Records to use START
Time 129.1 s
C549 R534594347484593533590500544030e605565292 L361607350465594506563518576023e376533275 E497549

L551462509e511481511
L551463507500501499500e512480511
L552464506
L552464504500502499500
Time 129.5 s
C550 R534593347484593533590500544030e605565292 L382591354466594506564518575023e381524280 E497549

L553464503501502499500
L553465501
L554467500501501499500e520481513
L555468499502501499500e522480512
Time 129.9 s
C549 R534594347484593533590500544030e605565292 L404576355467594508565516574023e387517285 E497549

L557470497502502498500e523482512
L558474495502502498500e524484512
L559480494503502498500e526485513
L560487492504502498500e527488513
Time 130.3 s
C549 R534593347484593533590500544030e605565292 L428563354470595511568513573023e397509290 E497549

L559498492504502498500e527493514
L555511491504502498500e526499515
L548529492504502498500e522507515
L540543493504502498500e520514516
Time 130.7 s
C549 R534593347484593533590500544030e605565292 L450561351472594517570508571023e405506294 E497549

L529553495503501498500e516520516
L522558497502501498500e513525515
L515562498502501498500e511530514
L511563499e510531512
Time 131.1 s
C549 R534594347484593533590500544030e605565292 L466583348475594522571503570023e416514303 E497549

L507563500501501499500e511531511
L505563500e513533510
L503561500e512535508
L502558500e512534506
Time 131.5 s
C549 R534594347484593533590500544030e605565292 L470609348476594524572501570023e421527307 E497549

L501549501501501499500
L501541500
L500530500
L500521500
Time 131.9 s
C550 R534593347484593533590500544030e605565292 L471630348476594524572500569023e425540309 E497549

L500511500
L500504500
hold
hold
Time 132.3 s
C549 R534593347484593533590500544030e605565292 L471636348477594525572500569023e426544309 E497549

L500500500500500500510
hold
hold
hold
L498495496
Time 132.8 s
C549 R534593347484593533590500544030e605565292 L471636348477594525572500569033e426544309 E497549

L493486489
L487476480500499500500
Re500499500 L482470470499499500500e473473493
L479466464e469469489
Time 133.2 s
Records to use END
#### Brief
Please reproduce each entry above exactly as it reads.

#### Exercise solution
Time 129.1 s
C549 R534594347484593533590500544030e605565292 L361607350465594506563518576023e376533275 E497549

L551462509e511481511
L551463507500501499500e512480511
L552464506
L552464504500502499500
Time 129.5 s
C550 R534593347484593533590500544030e605565292 L382591354466594506564518575023e381524280 E497549

L553464503501502499500
L553465501
L554467500501501499500e520481513
L555468499502501499500e522480512
Time 129.9 s
C549 R534594347484593533590500544030e605565292 L404576355467594508565516574023e387517285 E497549

L557470497502502498500e523482512
L558474495502502498500e524484512
L559480494503502498500e526485513
L560487492504502498500e527488513
Time 130.3 s
C549 R534593347484593533590500544030e605565292 L428563354470595511568513573023e397509290 E497549

L559498492504502498500e527493514
L555511491504502498500e526499515
L548529492504502498500e522507515
L540543493504502498500e520514516
Time 130.7 s
C549 R534593347484593533590500544030e605565292 L450561351472594517570508571023e405506294 E497549

L529553495503501498500e516520516
L522558497502501498500e513525515
L515562498502501498500e511530514
L511563499e510531512
Time 131.1 s
C549 R534594347484593533590500544030e605565292 L466583348475594522571503570023e416514303 E497549

L507563500501501499500e511531511
L505563500e513533510
L503561500e512535508
L502558500e512534506
Time 131.5 s
C549 R534594347484593533590500544030e605565292 L470609348476594524572501570023e421527307 E497549

L501549501501501499500
L501541500
L500530500
L500521500
Time 131.9 s
C550 R534593347484593533590500544030e605565292 L471630348476594524572500569023e425540309 E497549

L500511500
L500504500
hold
hold
Time 132.3 s
C549 R534593347484593533590500544030e605565292 L471636348477594525572500569023e426544309 E497549

L500500500500500500510
hold
hold
hold
L498495496
Time 132.8 s
C549 R534593347484593533590500544030e605565292 L471636348477594525572500569033e426544309 E497549

L493486489
L487476480500499500500
Re500499500 L482470470499499500500e473473493
L479466464e469469489
Time 133.2 s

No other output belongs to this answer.